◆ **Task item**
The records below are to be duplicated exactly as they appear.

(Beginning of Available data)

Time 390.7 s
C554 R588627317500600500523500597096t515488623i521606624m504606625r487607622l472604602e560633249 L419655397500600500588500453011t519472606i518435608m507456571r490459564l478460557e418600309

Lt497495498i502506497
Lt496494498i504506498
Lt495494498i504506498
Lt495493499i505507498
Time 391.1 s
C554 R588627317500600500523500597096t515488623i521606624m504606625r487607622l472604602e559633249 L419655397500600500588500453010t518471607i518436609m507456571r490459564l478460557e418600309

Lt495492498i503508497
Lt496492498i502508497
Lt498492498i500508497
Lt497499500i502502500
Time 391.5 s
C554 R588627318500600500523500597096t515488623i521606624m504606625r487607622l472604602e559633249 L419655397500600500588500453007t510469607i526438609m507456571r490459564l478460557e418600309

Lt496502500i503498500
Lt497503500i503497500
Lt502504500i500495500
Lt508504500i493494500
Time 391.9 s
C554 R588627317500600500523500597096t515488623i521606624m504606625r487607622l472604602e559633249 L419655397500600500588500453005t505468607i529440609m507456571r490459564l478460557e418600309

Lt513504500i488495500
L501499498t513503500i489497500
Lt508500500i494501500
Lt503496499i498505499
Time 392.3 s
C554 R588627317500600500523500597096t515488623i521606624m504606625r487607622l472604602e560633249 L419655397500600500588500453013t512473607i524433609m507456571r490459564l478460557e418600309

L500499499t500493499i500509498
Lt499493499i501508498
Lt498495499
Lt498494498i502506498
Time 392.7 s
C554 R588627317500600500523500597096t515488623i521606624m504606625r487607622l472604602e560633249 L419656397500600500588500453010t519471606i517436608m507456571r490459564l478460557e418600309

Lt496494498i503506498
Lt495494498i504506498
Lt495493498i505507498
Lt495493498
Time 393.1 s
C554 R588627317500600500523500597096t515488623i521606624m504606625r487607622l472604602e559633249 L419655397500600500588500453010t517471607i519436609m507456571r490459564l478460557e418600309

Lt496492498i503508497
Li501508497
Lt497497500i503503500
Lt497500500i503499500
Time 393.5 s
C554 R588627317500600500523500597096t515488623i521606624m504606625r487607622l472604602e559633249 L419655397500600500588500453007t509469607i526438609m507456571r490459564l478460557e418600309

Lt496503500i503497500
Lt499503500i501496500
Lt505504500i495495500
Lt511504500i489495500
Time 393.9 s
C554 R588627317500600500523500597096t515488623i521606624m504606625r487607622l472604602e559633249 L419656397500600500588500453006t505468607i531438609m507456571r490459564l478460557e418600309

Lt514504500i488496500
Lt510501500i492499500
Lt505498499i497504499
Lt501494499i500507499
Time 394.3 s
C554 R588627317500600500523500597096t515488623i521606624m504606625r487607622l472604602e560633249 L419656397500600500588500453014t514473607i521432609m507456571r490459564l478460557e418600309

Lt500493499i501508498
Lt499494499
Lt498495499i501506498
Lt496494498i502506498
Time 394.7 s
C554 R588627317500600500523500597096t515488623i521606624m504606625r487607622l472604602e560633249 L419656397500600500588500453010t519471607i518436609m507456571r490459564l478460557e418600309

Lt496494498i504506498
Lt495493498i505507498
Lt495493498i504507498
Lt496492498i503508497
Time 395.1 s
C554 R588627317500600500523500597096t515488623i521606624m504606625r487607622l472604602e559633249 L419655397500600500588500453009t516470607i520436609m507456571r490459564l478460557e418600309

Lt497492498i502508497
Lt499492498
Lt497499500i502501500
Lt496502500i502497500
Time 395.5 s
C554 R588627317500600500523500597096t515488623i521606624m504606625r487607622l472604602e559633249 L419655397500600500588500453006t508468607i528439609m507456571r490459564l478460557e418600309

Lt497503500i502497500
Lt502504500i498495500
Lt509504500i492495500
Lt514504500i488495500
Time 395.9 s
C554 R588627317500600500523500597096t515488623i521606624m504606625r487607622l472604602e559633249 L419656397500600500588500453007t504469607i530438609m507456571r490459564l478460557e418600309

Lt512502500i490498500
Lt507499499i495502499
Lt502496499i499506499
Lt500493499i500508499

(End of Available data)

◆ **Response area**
Time 390.7 s
C554 R588627317500600500523500597096t515488623i521606624m504606625r487607622l472604602e560633249 L419655397500600500588500453011t519472606i518435608m507456571r490459564l478460557e418600309

Lt497495498i502506497
Lt496494498i504506498
Lt495494498i504506498
Lt495493499i505507498
Time 391.1 s
C554 R588627317500600500523500597096t515488623i521606624m504606625r487607622l472604602e559633249 L419655397500600500588500453010t518471607i518436609m507456571r490459564l478460557e418600309

Lt495492498i503508497
Lt496492498i502508497
Lt498492498i500508497
Lt497499500i502502500
Time 391.5 s
C554 R588627318500600500523500597096t515488623i521606624m504606625r487607622l472604602e559633249 L419655397500600500588500453007t510469607i526438609m507456571r490459564l478460557e418600309

Lt496502500i503498500
Lt497503500i503497500
Lt502504500i500495500
Lt508504500i493494500
Time 391.9 s
C554 R588627317500600500523500597096t515488623i521606624m504606625r487607622l472604602e559633249 L419655397500600500588500453005t505468607i529440609m507456571r490459564l478460557e418600309

Lt513504500i488495500
L501499498t513503500i489497500
Lt508500500i494501500
Lt503496499i498505499
Time 392.3 s
C554 R588627317500600500523500597096t515488623i521606624m504606625r487607622l472604602e560633249 L419655397500600500588500453013t512473607i524433609m507456571r490459564l478460557e418600309

L500499499t500493499i500509498
Lt499493499i501508498
Lt498495499
Lt498494498i502506498
Time 392.7 s
C554 R588627317500600500523500597096t515488623i521606624m504606625r487607622l472604602e560633249 L419656397500600500588500453010t519471606i517436608m507456571r490459564l478460557e418600309

Lt496494498i503506498
Lt495494498i504506498
Lt495493498i505507498
Lt495493498
Time 393.1 s
C554 R588627317500600500523500597096t515488623i521606624m504606625r487607622l472604602e559633249 L419655397500600500588500453010t517471607i519436609m507456571r490459564l478460557e418600309

Lt496492498i503508497
Li501508497
Lt497497500i503503500
Lt497500500i503499500
Time 393.5 s
C554 R588627317500600500523500597096t515488623i521606624m504606625r487607622l472604602e559633249 L419655397500600500588500453007t509469607i526438609m507456571r490459564l478460557e418600309

Lt496503500i503497500
Lt499503500i501496500
Lt505504500i495495500
Lt511504500i489495500
Time 393.9 s
C554 R588627317500600500523500597096t515488623i521606624m504606625r487607622l472604602e559633249 L419656397500600500588500453006t505468607i531438609m507456571r490459564l478460557e418600309

Lt514504500i488496500
Lt510501500i492499500
Lt505498499i497504499
Lt501494499i500507499
Time 394.3 s
C554 R588627317500600500523500597096t515488623i521606624m504606625r487607622l472604602e560633249 L419656397500600500588500453014t514473607i521432609m507456571r490459564l478460557e418600309

Lt500493499i501508498
Lt499494499
Lt498495499i501506498
Lt496494498i502506498
Time 394.7 s
C554 R588627317500600500523500597096t515488623i521606624m504606625r487607622l472604602e560633249 L419656397500600500588500453010t519471607i518436609m507456571r490459564l478460557e418600309

Lt496494498i504506498
Lt495493498i505507498
Lt495493498i504507498
Lt496492498i503508497
Time 395.1 s
C554 R588627317500600500523500597096t515488623i521606624m504606625r487607622l472604602e559633249 L419655397500600500588500453009t516470607i520436609m507456571r490459564l478460557e418600309

Lt497492498i502508497
Lt499492498
Lt497499500i502501500
Lt496502500i502497500
Time 395.5 s
C554 R588627317500600500523500597096t515488623i521606624m504606625r487607622l472604602e559633249 L419655397500600500588500453006t508468607i528439609m507456571r490459564l478460557e418600309

Lt497503500i502497500
Lt502504500i498495500
Lt509504500i492495500
Lt514504500i488495500
Time 395.9 s
C554 R588627317500600500523500597096t515488623i521606624m504606625r487607622l472604602e559633249 L419656397500600500588500453007t504469607i530438609m507456571r490459564l478460557e418600309

Lt512502500i490498500
Lt507499499i495502499
Lt502496499i499506499
Lt500493499i500508499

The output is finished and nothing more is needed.